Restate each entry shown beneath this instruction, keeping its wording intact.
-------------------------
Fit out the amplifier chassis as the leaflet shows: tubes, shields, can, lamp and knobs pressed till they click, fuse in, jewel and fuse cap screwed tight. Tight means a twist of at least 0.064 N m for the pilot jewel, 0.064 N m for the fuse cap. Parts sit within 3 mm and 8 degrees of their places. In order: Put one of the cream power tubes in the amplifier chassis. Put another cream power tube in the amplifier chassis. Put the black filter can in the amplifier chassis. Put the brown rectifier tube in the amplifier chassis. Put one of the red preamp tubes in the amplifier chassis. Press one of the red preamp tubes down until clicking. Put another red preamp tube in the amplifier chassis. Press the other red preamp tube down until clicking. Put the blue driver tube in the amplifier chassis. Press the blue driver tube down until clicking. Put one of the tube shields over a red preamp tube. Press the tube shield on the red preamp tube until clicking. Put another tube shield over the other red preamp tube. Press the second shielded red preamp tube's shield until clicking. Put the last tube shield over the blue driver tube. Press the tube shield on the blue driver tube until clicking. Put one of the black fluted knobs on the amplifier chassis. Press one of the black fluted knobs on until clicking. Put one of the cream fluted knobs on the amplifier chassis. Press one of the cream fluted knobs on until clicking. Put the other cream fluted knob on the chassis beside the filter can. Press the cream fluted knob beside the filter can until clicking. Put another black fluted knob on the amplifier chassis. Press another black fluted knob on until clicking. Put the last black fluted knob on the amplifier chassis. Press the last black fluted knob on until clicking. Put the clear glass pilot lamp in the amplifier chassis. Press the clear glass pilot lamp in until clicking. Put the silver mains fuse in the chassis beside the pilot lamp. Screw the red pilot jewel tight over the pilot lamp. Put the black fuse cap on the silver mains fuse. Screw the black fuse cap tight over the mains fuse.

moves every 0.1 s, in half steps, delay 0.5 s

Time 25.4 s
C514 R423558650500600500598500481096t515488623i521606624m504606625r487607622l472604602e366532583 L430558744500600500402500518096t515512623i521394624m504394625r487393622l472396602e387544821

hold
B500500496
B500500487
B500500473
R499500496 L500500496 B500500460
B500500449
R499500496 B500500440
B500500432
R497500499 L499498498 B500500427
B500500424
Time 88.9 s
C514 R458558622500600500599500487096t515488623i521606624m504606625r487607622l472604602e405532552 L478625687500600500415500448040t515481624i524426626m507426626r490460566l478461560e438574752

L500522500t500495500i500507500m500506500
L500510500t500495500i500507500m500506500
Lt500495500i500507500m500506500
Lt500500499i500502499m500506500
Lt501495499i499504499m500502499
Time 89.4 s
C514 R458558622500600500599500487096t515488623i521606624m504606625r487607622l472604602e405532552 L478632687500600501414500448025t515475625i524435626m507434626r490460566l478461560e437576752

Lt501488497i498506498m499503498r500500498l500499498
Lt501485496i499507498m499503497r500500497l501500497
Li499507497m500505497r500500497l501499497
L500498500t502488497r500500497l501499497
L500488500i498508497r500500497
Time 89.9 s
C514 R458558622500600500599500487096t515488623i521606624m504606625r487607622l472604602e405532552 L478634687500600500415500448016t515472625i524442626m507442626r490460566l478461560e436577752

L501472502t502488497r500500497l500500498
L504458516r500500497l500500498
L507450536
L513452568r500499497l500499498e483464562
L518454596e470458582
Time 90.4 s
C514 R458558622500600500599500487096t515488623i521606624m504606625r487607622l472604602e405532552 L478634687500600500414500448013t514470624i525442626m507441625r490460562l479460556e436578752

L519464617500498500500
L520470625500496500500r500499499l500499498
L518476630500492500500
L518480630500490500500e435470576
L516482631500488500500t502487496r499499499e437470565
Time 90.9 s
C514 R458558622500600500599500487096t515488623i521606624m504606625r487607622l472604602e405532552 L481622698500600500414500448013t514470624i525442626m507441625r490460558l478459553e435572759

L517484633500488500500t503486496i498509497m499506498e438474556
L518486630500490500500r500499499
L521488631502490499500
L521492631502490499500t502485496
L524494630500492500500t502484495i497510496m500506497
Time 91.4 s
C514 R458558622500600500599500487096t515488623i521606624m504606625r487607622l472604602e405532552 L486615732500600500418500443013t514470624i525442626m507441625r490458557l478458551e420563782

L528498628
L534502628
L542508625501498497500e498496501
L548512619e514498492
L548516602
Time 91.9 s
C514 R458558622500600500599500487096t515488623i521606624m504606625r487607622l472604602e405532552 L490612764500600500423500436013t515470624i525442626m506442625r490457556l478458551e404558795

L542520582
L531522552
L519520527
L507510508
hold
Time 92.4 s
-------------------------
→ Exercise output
Fit out the amplifier chassis as the leaflet shows: tubes, shields, can, lamp and knobs pressed till they click, fuse in, jewel and fuse cap screwed tight. Tight means a twist of at least 0.064 N m for the pilot jewel, 0.064 N m for the fuse cap. Parts sit within 3 mm and 8 degrees of their places. In order: Put one of the cream power tubes in the amplifier chassis. Put another cream power tube in the amplifier chassis. Put the black filter can in the amplifier chassis. Put the brown rectifier tube in the amplifier chassis. Put one of the red preamp tubes in the amplifier chassis. Press one of the red preamp tubes down until clicking. Put another red preamp tube in the amplifier chassis. Press the other red preamp tube down until clicking. Put the blue driver tube in the amplifier chassis. Press the blue driver tube down until clicking. Put one of the tube shields over a red preamp tube. Press the tube shield on the red preamp tube until clicking. Put another tube shield over the other red preamp tube. Press the second shielded red preamp tube's shield until clicking. Put the last tube shield over the blue driver tube. Press the tube shield on the blue driver tube until clicking. Put one of the black fluted knobs on the amplifier chassis. Press one of the black fluted knobs on until clicking. Put one of the cream fluted knobs on the amplifier chassis. Press one of the cream fluted knobs on until clicking. Put the other cream fluted knob on the chassis beside the filter can. Press the cream fluted knob beside the filter can until clicking. Put another black fluted knob on the amplifier chassis. Press another black fluted knob on until clicking. Put the last black fluted knob on the amplifier chassis. Press the last black fluted knob on until clicking. Put the clear glass pilot lamp in the amplifier chassis. Press the clear glass pilot lamp in until clicking. Put the silver mains fuse in the chassis beside the pilot lamp. Screw the red pilot jewel tight over the pilot lamp. Put the black fuse cap on the silver mains fuse. Screw the black fuse cap tight over the mains fuse.

moves every 0.1 s, in half steps, delay 0.5 s

Time 25.4 s
C514 R423558650500600500598500481096t515488623i521606624m504606625r487607622l472604602e366532583 L430558744500600500402500518096t515512623i521394624m504394625r487393622l472396602e387544821

hold
B500500496
B500500487
B500500473
R499500496 L500500496 B500500460
B500500449
R499500496 B500500440
B500500432
R497500499 L499498498 B500500427
B500500424
Time 88.9 s
C514 R458558622500600500599500487096t515488623i521606624m504606625r487607622l472604602e405532552 L478625687500600500415500448040t515481624i524426626m507426626r490460566l478461560e438574752

L500522500t500495500i500507500m500506500
L500510500t500495500i500507500m500506500
Lt500495500i500507500m500506500
Lt500500499i500502499m500506500
Lt501495499i499504499m500502499
Time 89.4 s
C514 R458558622500600500599500487096t515488623i521606624m504606625r487607622l472604602e405532552 L478632687500600501414500448025t515475625i524435626m507434626r490460566l478461560e437576752

Lt501488497i498506498m499503498r500500498l500499498
Lt501485496i499507498m499503497r500500497l501500497
Li499507497m500505497r500500497l501499497
L500498500t502488497r500500497l501499497
L500488500i498508497r500500497
Time 89.9 s
C514 R458558622500600500599500487096t515488623i521606624m504606625r487607622l472604602e405532552 L478634687500600500415500448016t515472625i524442626m507442626r490460566l478461560e436577752

L501472502t502488497r500500497l500500498
L504458516r500500497l500500498
L507450536
L513452568r500499497l500499498e483464562
L518454596e470458582
Time 90.4 s
C514 R458558622500600500599500487096t515488623i521606624m504606625r487607622l472604602e405532552 L478634687500600500414500448013t514470624i525442626m507441625r490460562l479460556e436578752

L519464617500498500500
L520470625500496500500r500499499l500499498
L518476630500492500500
L518480630500490500500e435470576
L516482631500488500500t502487496r499499499e437470565
Time 90.9 s
C514 R458558622500600500599500487096t515488623i521606624m504606625r487607622l472604602e405532552 L481622698500600500414500448013t514470624i525442626m507441625r490460558l478459553e435572759

L517484633500488500500t503486496i498509497m499506498e438474556
L518486630500490500500r500499499
L521488631502490499500
L521492631502490499500t502485496
L524494630500492500500t502484495i497510496m500506497
Time 91.4 s
C514 R458558622500600500599500487096t515488623i521606624m504606625r487607622l472604602e405532552 L486615732500600500418500443013t514470624i525442626m507441625r490458557l478458551e420563782

L528498628
L534502628
L542508625501498497500e498496501
L548512619e514498492
L548516602
Time 91.9 s
C514 R458558622500600500599500487096t515488623i521606624m504606625r487607622l472604602e405532552 L490612764500600500423500436013t515470624i525442626m506442625r490457556l478458551e404558795

L542520582
L531522552
L519520527
L507510508
hold
Time 92.4 s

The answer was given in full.